To study the relationship between homogeneous predictability and forecast skill in greater detail, the 2-m temperature AChom and forecast skill for each model and each season are shown in Fig. 3. Only lead-1 seasonal forecasts are shown, as defined above. Area aggregates are shown for southeastern Asia (5°N–50°N, 70°E–145°E) and extratropical North America (north of 23°N; Greenland not included). In a few cases, the forecast skill is higher than the AChom, but in general the predictability is the greater: that is, most points fall below the 1:1 line, as we would expect. (The sample size Neff is reduced when considering individual models and seasons, over smaller geographical areas, leading to higher uncertainty in the results.) Over Asia (left), most models show both higher AChom and higher skill during the spring, summer, and early fall, although there are several exceptions to this, and spring seasons in particular are widely scattered. Forecast skill and predictability tend to increase together. North America (right) has the highest predictability and forecast skill during spring and summer, when soil moisture anomalies in one month can lead surface temperature anomalies of the opposite sign during subsequent months (Huang and Van den Dool 1993), and the lowest predictability and forecast skill during autumn and winter.

Fig. 3.

The 2-m temperature homogeneous predictability AC (x axis) vs forecast skill AC (y axis). Colors indicate season: boreal winter seasons (November–January, DJF, and January–March) are blue, spring seasons (FMA, MAM, and April–June) are green, summer seasons [May–July (MJJ), JJA, and July–September (JAS)] are red, and autumn seasons (August–October, SON, and October–December) are orange. The shades of each color vary from lighter (first 3-month period; e.g., MJJ) to darker (third 3-month period; e.g., JAS). Each individual season has seven points, one for each model. The linear fit is depicted by the red line. (left) Southeastern Asia (5°–50°N, 70°–145°E) and (right) extratropical North America (north of 23°N; Greenland not included).

Fig. 3.

The 2-m temperature homogeneous predictability AC (x axis) vs forecast skill AC (y axis). Colors indicate season: boreal winter seasons (November–January, DJF, and January–March) are blue, spring seasons (FMA, MAM, and April–June) are green, summer seasons [May–July (MJJ), JJA, and July–September (JAS)] are red, and autumn seasons (August–October, SON, and October–December) are orange. The shades of each color vary from lighter (first 3-month period; e.g., MJJ) to darker (third 3-month period; e.g., JAS). Each individual season has seven points, one for each model. The linear fit is depicted by the red line. (left) Southeastern Asia (5°–50°N, 70°–145°E) and (right) extratropical North America (north of 23°N; Greenland not included).

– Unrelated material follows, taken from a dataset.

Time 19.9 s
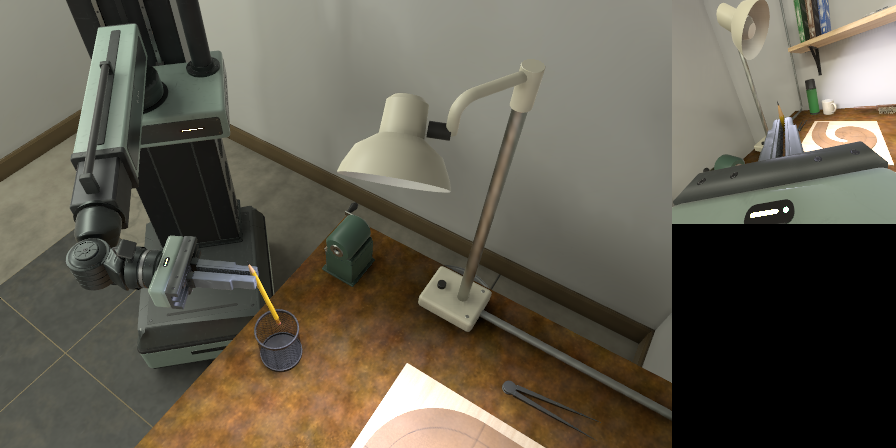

Regarding heterogeneous predictability (black off-diagonal elements in Fig. 1), we note that the 7 × 7 matrix is largely symmetric. This means that “to predict” and “to be predicted” is similar: that is, if model A (EM) can predict model B (single member), then the reverse is also true. Curiously, CCSM3 is exceptional in a way: it has a hard time predicting T2m anomalies in the other models or being predicted by the other models. While orthogonal behavior may in general be desirable, since CCSM3 also poorly verifies against the observations, its orthogonality has no discernible benefit so far. The models with the highest skill against observations, GFDL CM2.1, GEOS5, CanCM4, and CFSv2, correlate the most to each other, and all are within the AChet range of 0.23–0.28. The CFSv1 and CFSv2 have a shared pedigree, but these two NCEP models do not predict each other very well: nor do the two models from Environment Canada, CanCM3 and CanCM4.

Beyond examining the models’ interannual variability, another factor we can test is the persistence of anomalies in the models and how it compares to reality. Potential predictability could appear artificially high if the models are too persistent. We examined persistence in the model forecasts in all three fields, in the form of the AC of the lead-1 month forecast with the 2-month-lead forecast (not shown). When compared to the persistence in the observed fields, the models were found to be very similar to reality in all three fields.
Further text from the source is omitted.